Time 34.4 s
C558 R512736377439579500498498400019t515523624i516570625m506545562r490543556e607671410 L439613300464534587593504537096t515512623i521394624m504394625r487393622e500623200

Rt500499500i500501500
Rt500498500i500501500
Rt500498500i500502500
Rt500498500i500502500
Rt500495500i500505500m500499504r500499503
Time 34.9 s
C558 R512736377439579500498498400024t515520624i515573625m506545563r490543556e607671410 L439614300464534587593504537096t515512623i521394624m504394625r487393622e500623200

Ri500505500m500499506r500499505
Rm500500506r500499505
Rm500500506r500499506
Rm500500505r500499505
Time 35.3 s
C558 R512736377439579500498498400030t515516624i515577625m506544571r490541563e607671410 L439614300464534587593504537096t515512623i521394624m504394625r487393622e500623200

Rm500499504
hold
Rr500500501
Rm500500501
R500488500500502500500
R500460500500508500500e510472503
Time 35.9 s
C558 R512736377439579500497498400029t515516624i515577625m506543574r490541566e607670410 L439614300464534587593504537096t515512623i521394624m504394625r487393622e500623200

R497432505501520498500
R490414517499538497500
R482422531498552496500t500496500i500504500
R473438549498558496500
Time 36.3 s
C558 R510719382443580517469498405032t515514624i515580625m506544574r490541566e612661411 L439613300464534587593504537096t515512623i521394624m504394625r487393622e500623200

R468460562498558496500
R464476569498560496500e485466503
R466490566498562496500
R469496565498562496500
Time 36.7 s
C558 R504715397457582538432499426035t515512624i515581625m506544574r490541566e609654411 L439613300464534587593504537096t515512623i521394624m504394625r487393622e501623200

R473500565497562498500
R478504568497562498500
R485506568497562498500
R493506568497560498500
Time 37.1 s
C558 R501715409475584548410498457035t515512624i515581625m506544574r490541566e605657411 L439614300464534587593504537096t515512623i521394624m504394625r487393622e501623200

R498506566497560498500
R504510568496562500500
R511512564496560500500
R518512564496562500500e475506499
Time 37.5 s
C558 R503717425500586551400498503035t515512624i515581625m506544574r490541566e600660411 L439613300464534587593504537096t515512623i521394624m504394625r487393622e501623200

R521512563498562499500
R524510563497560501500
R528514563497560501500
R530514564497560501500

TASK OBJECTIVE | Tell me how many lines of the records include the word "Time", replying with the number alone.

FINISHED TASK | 8